Seven senses: expanding the human brain’s capacity beyond traditional limits.

For centuries, we took for granted that we can process the world through five senses. But a new study suggests that this number could be the wrong limit. According to a mathematical model developed by Russian researchers, the brain could work in seven dimensions if it could process the world through seven senses.

### A brain working in seven dimensions
![Seven senses, not five. The surprising theory that redefines the limits of the human brain](https://en.gizmodo.com/app/uploads/2025/10/Untitled-design-29-7.jpg)

In Russia, a team of scientists has modeled the functioning of human memory as a multidimensional conceptual space. In this framework, each memory or concept is represented as an “engram”: a set of neurons that encode information about what we perceive, feel, or think.

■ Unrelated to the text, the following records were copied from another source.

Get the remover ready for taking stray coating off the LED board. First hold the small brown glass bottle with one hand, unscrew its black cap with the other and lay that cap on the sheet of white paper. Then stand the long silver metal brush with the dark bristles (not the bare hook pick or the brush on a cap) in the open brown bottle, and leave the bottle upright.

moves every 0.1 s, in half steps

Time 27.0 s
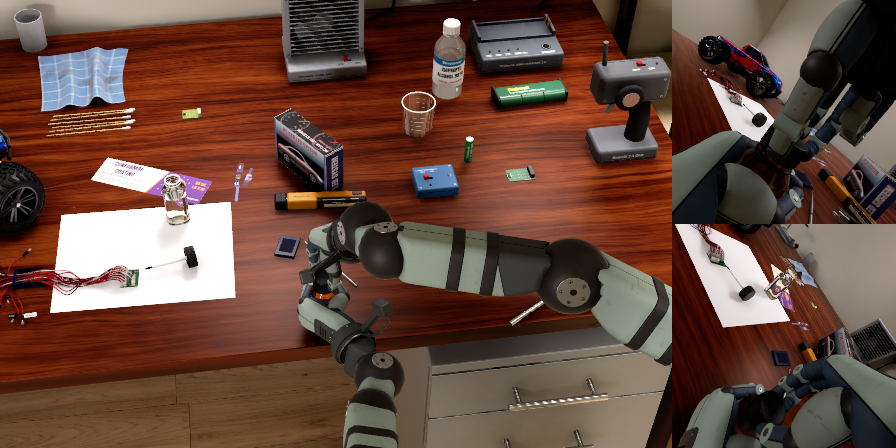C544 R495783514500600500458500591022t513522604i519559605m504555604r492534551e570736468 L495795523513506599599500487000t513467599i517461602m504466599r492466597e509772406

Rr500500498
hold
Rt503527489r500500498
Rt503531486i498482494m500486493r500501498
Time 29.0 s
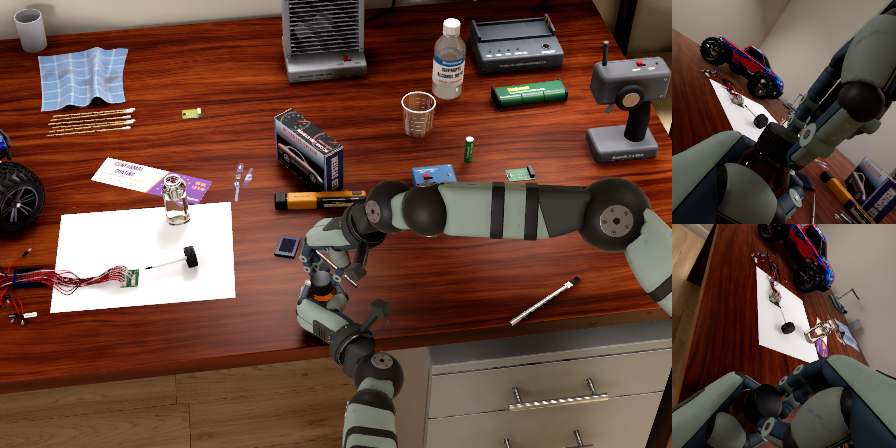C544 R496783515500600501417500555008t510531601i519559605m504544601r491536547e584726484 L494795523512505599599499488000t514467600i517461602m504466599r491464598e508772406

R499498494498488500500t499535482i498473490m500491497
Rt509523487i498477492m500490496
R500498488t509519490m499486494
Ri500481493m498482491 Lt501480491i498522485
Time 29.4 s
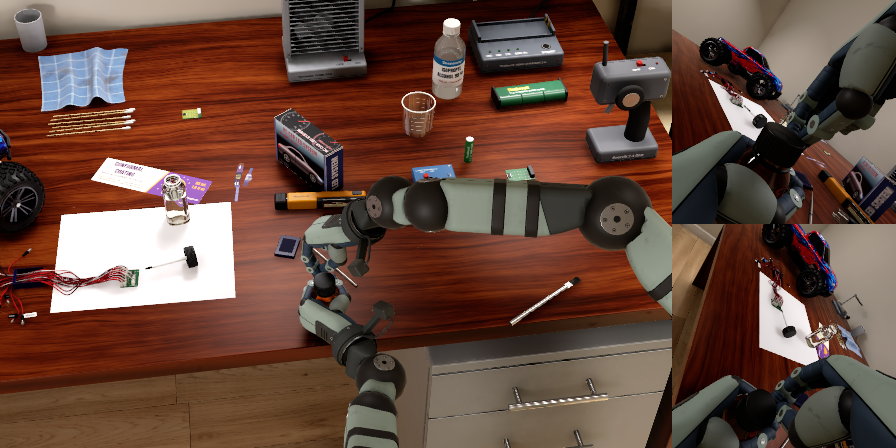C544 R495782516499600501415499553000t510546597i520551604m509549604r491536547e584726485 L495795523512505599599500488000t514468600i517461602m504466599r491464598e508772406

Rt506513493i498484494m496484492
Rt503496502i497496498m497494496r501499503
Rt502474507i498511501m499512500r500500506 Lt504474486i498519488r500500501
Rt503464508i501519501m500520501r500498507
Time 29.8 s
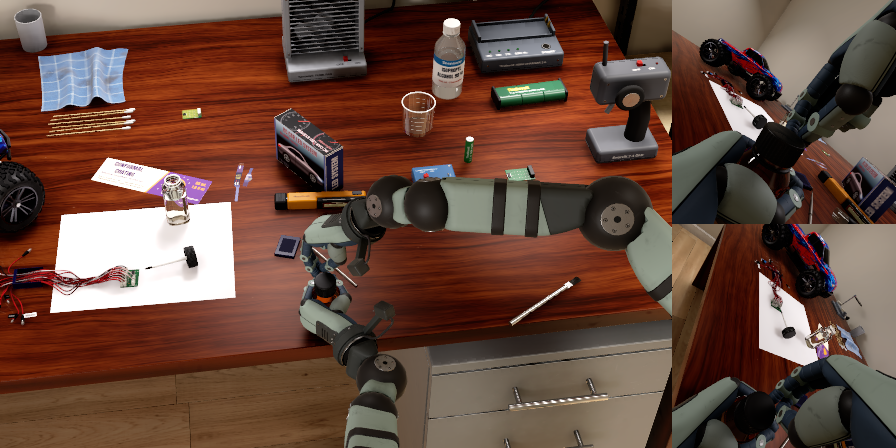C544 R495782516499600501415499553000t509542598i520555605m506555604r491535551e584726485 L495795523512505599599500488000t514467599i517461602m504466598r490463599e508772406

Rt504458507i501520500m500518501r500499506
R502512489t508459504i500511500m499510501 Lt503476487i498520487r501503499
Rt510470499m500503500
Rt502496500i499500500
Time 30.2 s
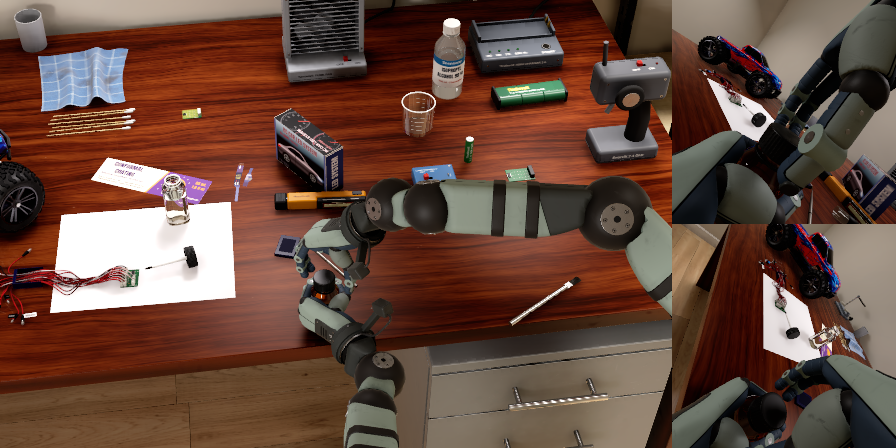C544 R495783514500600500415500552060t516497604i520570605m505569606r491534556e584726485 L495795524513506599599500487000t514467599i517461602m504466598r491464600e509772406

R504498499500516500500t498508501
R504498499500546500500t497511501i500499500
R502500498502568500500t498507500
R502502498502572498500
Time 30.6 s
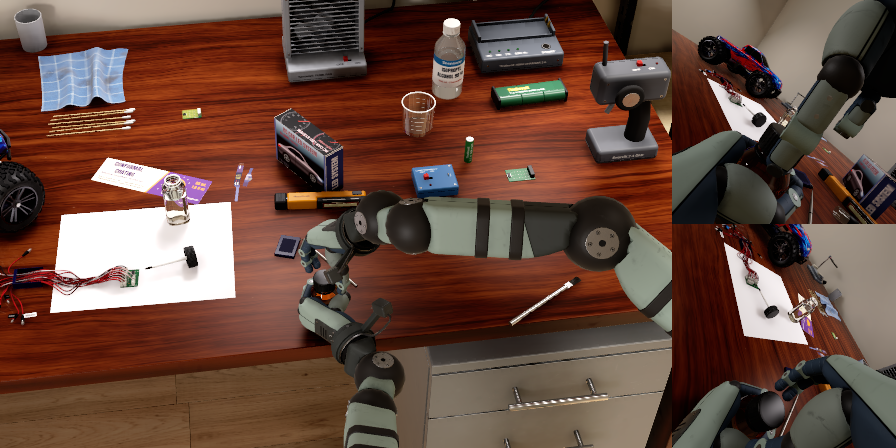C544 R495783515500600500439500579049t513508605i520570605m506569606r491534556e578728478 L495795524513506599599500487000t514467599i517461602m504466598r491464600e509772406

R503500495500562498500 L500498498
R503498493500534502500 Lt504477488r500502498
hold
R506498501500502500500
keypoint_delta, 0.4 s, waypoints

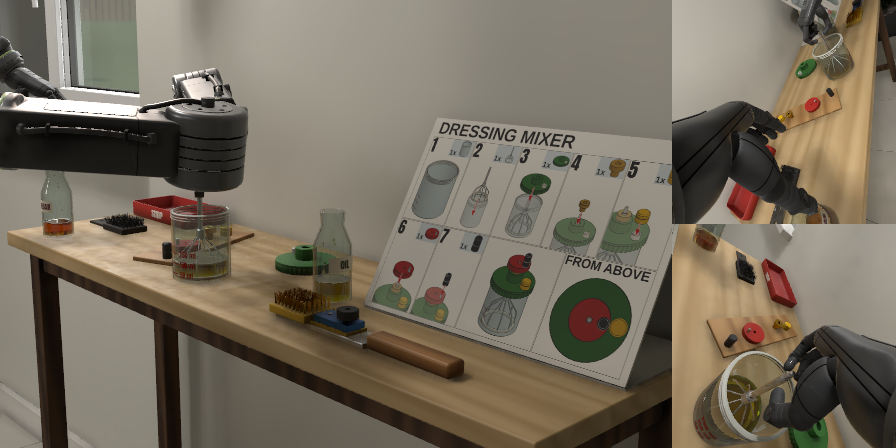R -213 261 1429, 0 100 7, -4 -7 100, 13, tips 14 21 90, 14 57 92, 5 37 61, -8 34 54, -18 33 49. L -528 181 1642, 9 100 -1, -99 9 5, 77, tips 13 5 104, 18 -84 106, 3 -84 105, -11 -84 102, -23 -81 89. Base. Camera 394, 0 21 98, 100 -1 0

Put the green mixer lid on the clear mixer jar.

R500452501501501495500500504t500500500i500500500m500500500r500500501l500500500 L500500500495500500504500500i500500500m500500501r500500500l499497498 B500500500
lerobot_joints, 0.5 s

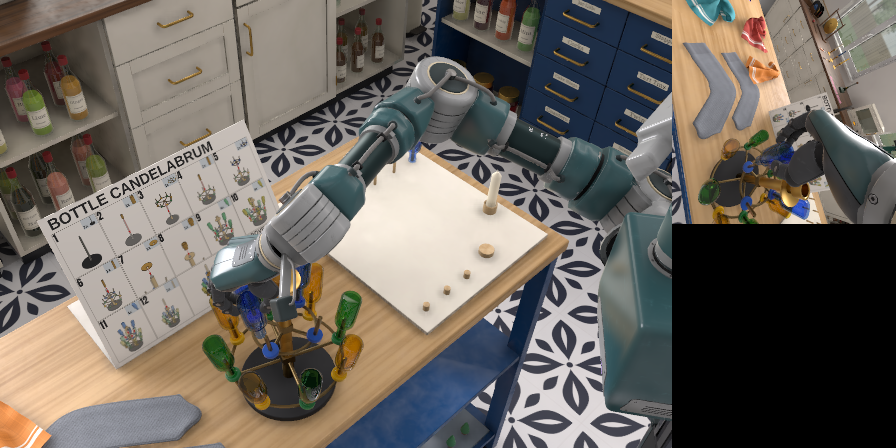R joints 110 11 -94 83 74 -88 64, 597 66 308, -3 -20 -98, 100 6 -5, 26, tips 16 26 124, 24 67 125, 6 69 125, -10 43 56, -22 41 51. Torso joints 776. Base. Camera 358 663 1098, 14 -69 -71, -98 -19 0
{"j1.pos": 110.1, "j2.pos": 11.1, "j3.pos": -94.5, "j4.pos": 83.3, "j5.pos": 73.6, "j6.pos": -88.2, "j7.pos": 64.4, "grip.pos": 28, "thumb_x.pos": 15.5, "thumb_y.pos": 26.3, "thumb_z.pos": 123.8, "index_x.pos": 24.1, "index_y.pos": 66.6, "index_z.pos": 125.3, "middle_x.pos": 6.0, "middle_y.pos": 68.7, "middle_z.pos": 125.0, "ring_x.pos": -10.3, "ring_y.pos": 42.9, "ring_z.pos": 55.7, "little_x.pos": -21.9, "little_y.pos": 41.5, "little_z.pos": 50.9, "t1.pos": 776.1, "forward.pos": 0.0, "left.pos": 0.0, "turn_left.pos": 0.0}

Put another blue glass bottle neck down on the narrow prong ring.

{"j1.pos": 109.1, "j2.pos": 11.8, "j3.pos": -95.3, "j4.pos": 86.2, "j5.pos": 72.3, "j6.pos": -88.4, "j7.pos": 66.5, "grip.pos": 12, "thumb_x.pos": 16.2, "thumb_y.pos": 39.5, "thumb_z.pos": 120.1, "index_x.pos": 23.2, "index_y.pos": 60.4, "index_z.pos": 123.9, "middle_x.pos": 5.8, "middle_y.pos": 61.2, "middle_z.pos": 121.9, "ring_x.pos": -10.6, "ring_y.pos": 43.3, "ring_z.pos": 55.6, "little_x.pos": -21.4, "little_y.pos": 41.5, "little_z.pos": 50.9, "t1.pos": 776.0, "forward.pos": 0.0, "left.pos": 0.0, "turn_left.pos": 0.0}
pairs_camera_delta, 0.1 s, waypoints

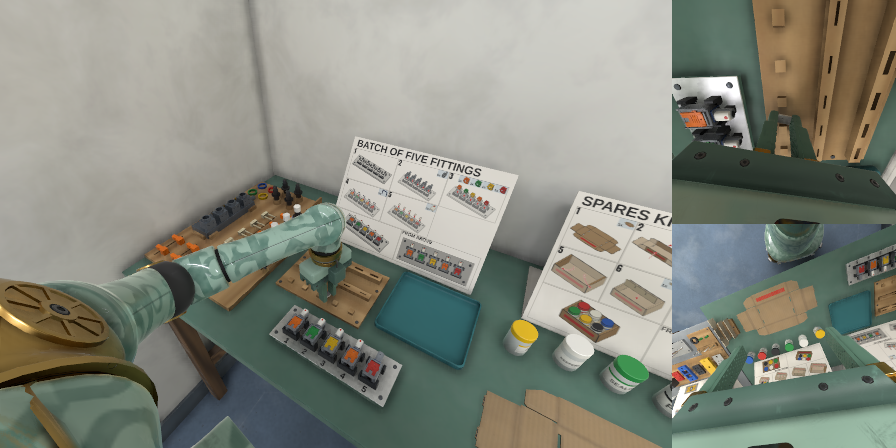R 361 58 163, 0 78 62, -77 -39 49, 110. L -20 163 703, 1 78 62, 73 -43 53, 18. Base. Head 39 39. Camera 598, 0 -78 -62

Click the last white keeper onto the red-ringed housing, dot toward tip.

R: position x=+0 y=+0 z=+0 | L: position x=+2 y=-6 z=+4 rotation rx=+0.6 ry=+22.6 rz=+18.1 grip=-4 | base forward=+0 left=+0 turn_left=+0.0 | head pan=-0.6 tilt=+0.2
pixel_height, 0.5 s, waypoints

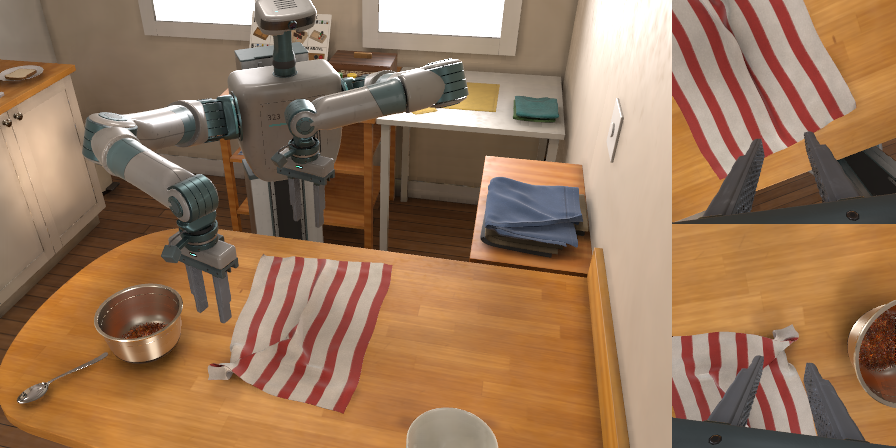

They discovered that the human brain would be more efficient if these engrams were organized in seven dimensions. In simple terms, it would mean that the mind could retain and process more information if it had two additional senses beyond the five we know.

### Beyond the traditional five senses
Those are the pillars of our perception, but not the only ones possible. The Skoltech model suggests that the brain could achieve greater cognitive efficiency by adding new sensory pathways that expand the understanding of the environment.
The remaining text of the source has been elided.